Дрягин обошел вокруг тахту, где сидел Андрей, поглядывая на него с высоты роста, почесал щеку кулаком, поморгал:

— А любопытный ты человек, бригадир Штоколов… Вроде бы знаешь тебя, и вдруг — новое. Как луковица, сколько слоев ни снимай… Еще бы одну темность свою прояснил! Вроде ты женщин сторонишься — почему?

Андрей глянул исподбровья в круглые, недоумевающие дрягинские глаза, сказал тихо:

— Лучше б и вправду сторонился. А мне хорошо с ними, и поговорить, и помолчать хорошо. Заботливость я их люблю, терпению у них учусь. А подойдешь ближе, всякое получается… Рванулась ко мне одна, славная, всем бы таки быть. Казнюсь теперь, хоть вины нет. Разве ж я не знаю, какой любви она достойна, золотая…

— А самому что не любится, зачерствел на ветру? — усмехнулся Гога.

— Друг ты мой, Гоша… Есть у меня жена. И сын есть. Не сладилась у нас жизнь. Накуролесил, начудачил, с характером своим…

— И что ж это, непоправимо?

— Думал, все, и время не поправит… А знаешь? — обратил Андрей на друга иным, сильным светом вспыхнувшие глаза. — Дня три назад — вызвали, на междугороднюю. Ну, она и раньше звонила, если с сынишкой что, или со стариками, если помощь какая нужна. А в этот раз, чую, ищет причину, чтоб звонок свой оправдать, лепечет что-то, не поймешь. А в конце разговора… Жди, говорит, письма. И еще одно спросила, непонятно, зачем. Как, говорит, у вас с детскими садами, очереди нет?

— Приехать думает?

— Кто ее знает, может, и думает. Надумала… Да что бы ни было, я помню одно: есть они у меня, понимаешь? Жена и сын. Есть они у меня…
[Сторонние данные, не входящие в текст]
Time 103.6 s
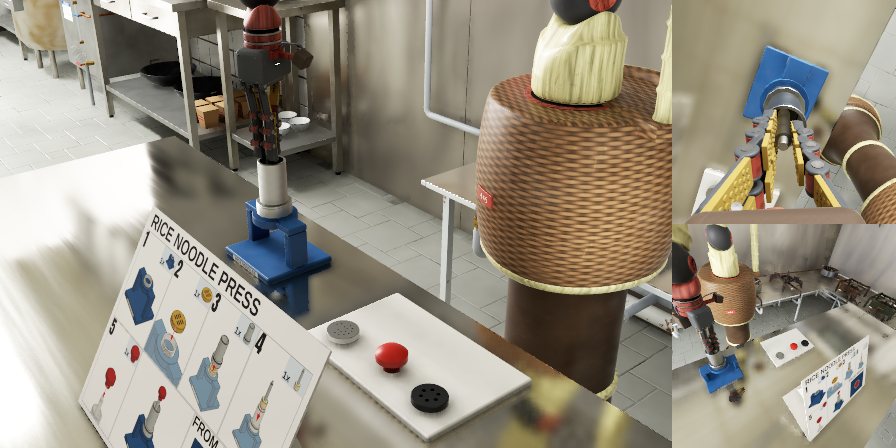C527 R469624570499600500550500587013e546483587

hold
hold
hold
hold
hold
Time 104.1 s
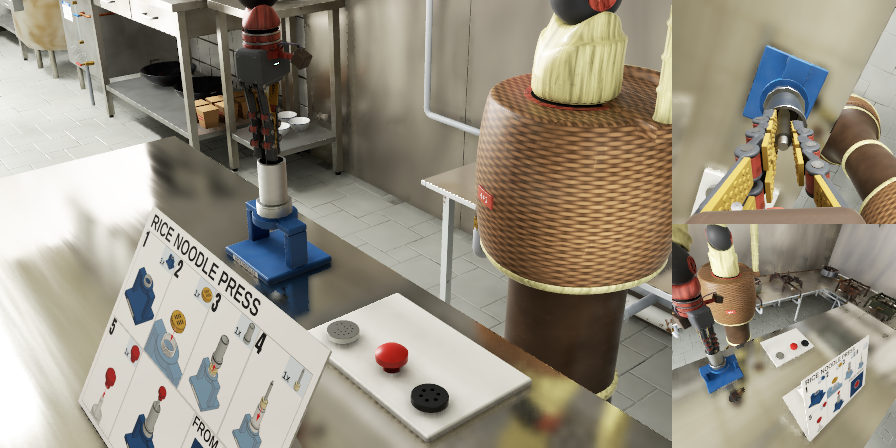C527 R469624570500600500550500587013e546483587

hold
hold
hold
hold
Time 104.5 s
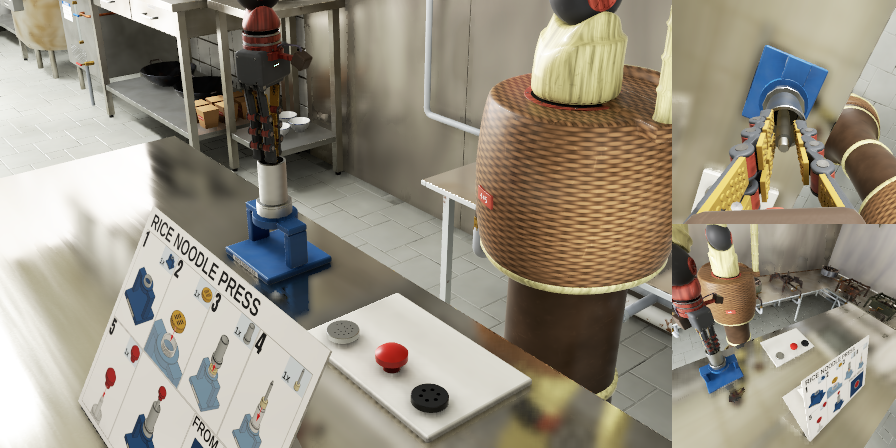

Часам к трем пополуночи в городе стало ощутимо шелестящее присутствие дождя.

Начинался он робко — набросал колючек на воду в бассейнах и каналах, принялся стучать в подоконники, словно просился переночевать.
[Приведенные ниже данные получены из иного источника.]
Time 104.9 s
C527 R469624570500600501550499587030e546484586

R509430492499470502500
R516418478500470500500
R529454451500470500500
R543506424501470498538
Очень скоро почернели от влаги стволики молодых дубков. Распластались, приникли к мокрому асфальту вызолоченные опалые листья, словно черно-золотая парча устлала дороги.

После побежали, размывая это ненужное великолепие, мутные, ретивые потоки. Рванул ветер, похолодало.

А ближе к утру — грянула непогода всерьез. С деревьев, все разом, опали листья, — словно сговорились. На обнажившихся ветках позванивали гроздья сухих семян. Целлофановые полоски дождя начали прошивать белые пунктиры снега. И посыпал, повалил, укрыл и зеленую еще траву, и отцветшие розы: спать им теперь в почках — до весны.

Далеко еще до весны. Но придет она обязательно!